Das Wasser des bis zu 27 Meter tiefen Sees, der eine Fläche von rund 11,2 Quadratkilometern bedeckt, ist relativ klar. Dennoch wirkte die Szenerie unwirklich, als die »Klara« bei herrlichem Wetter auf Jungfernfahrt ging: Die Uferlinie ist noch ziemlich kahl, seit die Maßnahmen zur Bodenverdichtung abgeschlossen wurden. Hinter dem Waldsaum steht die Dampfsäule des nahen Kohlekraftwerks Boxberg am blauen Himmel. Das Schiff, ein auf der »Hermann Barthel«-Werft in Derben (Elbe) in Sachsen-Anhalt gebauter Katamaran von 12,80 Meter Länge, bugsiert einen mit 25 Tonnen Branntkalk beladenen Leichter über den See, eine breite gelbliche Kalkschleppe im dunklen Wasser hinter sich herziehend. In der Zwischenzeit wird der zweite Leichter an der Einsatzstelle neu beladen.
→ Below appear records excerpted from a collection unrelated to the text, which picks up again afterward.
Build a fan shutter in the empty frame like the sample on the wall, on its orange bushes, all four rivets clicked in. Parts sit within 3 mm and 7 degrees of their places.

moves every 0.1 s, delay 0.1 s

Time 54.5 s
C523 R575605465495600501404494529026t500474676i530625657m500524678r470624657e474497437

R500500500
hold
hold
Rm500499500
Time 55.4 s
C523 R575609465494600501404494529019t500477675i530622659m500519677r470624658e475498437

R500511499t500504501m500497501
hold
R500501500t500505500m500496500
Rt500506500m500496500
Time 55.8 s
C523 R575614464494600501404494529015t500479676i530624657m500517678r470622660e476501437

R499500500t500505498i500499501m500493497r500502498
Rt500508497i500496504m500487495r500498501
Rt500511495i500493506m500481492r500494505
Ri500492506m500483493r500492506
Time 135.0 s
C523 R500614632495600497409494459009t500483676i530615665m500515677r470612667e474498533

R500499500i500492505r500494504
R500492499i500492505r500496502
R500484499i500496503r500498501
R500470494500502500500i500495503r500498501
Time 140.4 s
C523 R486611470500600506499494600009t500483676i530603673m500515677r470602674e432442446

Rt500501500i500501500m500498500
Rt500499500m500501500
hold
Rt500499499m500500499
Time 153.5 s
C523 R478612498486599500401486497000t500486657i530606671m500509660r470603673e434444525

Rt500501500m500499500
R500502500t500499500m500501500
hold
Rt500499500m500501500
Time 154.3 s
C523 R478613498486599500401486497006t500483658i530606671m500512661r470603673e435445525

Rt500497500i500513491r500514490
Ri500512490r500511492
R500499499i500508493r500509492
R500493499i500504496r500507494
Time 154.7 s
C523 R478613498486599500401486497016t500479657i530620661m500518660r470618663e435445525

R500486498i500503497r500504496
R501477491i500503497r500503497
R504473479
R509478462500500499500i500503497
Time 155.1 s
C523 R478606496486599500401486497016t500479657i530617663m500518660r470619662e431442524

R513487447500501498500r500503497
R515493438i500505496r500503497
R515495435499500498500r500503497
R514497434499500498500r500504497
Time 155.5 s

Rund 200 000 Tonnen Branntkalk und Kalksteinmehl sollen so bis 2018 zunächst eingesetzt werden, um den pH-Wert des Wassers schrittweise zu normalisieren - Ziel ist pH 7 bis 8.

Bisher hatte die LMBV auf stationäre Bekalkungsanlagen gesetzt. Doch damit erreiche man nicht alle Areale der Seen, sagte Bergamtschef Hans-Georg Thiem. Ein Beispiel sei der Senftenberger See, ein DDR-Ferienparadies, in dem es noch immer leicht saure Areale gebe. Auch das Wasser von 17 Seen der Lausitzer Kette sei noch sauer. So hat die LMBV zu den elf Schiffen von Fremdfirmen, die im Seenland unterwegs sind, endlich sein eigenes Kalkschiff angeschafft. Ein Hightechprodukt, das für höchste Effizienz steht. 1,935 Millionen Euro hat es gekostet - eine Investition in die Zukunft, denn bis das Lausitzer Seenland vollendet sei, rechnet Thiem noch mit 25 Jahren.

Wie das aussieht, zeigt sich schon heute im nahen Geierswalde - an der Marina unterhalb des neuen Leuchtturms drängen sich Segelboote, werben ein Hausbootverleih und das Jetski-Center um solvente Urlauber.